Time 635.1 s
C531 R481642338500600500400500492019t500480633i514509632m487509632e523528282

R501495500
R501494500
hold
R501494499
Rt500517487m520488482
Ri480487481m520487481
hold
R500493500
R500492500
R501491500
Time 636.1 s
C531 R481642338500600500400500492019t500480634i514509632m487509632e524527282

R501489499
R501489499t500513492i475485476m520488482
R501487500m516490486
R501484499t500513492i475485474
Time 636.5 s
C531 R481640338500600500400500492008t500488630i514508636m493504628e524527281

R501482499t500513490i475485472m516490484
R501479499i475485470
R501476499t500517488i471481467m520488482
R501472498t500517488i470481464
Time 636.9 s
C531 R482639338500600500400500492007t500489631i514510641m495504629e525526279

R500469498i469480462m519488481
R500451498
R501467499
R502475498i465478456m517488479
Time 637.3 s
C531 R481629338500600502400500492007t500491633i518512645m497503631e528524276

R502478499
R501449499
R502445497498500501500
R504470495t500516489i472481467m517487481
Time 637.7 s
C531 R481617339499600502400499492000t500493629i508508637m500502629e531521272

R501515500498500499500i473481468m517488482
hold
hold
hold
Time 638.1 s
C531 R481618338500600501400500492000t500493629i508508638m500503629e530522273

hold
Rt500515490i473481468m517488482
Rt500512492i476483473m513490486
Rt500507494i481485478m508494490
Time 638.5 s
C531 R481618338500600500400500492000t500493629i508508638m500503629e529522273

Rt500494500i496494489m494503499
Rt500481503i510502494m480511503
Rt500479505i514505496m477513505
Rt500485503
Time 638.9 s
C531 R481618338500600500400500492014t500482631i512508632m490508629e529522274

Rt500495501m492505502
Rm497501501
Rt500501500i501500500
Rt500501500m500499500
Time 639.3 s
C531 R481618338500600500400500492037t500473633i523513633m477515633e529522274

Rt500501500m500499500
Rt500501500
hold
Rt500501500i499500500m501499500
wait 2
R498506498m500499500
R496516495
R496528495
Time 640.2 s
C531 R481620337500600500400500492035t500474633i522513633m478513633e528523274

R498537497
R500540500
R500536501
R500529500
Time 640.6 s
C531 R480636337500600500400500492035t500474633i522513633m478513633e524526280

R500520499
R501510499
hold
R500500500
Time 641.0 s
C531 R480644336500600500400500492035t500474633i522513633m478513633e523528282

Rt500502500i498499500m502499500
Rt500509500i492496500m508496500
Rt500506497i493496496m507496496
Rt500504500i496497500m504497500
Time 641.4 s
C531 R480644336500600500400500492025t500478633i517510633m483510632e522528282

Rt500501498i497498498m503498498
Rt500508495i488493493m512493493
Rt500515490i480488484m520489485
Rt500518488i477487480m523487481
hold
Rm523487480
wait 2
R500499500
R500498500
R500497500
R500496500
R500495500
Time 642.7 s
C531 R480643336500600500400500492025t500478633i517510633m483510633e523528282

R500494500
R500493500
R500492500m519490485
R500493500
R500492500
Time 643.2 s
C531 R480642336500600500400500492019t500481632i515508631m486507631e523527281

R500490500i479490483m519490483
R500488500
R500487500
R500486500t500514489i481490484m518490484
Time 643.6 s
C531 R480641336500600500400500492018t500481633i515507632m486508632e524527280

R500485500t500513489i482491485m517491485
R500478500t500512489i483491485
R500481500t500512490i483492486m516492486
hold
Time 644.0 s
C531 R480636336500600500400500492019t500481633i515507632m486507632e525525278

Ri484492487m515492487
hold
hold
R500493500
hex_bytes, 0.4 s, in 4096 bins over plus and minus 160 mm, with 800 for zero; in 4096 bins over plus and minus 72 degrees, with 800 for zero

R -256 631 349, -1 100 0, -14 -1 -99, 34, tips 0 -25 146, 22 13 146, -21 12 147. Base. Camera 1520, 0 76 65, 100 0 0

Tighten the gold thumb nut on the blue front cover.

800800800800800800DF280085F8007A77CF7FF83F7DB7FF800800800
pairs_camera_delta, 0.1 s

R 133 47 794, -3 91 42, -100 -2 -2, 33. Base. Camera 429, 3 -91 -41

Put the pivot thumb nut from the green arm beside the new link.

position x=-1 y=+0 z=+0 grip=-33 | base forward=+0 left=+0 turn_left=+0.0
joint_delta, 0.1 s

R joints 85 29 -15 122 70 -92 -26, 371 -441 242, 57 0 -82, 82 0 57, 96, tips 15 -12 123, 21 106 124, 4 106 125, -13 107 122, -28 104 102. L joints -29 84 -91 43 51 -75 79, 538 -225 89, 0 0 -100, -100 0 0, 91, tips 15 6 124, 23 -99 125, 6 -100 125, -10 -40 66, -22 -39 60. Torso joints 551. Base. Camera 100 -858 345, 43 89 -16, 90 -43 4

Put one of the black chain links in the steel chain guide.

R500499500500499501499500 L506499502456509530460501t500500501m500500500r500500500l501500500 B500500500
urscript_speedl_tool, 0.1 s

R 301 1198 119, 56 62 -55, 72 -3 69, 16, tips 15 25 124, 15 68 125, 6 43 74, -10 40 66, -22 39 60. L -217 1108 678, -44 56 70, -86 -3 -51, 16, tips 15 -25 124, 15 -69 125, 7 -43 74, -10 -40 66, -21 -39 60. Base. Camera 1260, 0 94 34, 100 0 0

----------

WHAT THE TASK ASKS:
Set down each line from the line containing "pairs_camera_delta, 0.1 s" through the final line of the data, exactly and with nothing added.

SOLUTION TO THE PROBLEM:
pairs_camera_delta, 0.1 s

R 133 47 794, -3 91 42, -100 -2 -2, 33. Base. Camera 429, 3 -91 -41

Put the pivot thumb nut from the green arm beside the new link.

position x=-1 y=+0 z=+0 grip=-33 | base forward=+0 left=+0 turn_left=+0.0
joint_delta, 0.1 s

R joints 85 29 -15 122 70 -92 -26, 371 -441 242, 57 0 -82, 82 0 57, 96, tips 15 -12 123, 21 106 124, 4 106 125, -13 107 122, -28 104 102. L joints -29 84 -91 43 51 -75 79, 538 -225 89, 0 0 -100, -100 0 0, 91, tips 15 6 124, 23 -99 125, 6 -100 125, -10 -40 66, -22 -39 60. Torso joints 551. Base. Camera 100 -858 345, 43 89 -16, 90 -43 4

Put one of the black chain links in the steel chain guide.

R500499500500499501499500 L506499502456509530460501t500500501m500500500r500500500l501500500 B500500500
urscript_speedl_tool, 0.1 s

R 301 1198 119, 56 62 -55, 72 -3 69, 16, tips 15 25 124, 15 68 125, 6 43 74, -10 40 66, -22 39 60. L -217 1108 678, -44 56 70, -86 -3 -51, 16, tips 15 -25 124, 15 -69 125, 7 -43 74, -10 -40 66, -21 -39 60. Base. Camera 1260, 0 94 34, 100 0 0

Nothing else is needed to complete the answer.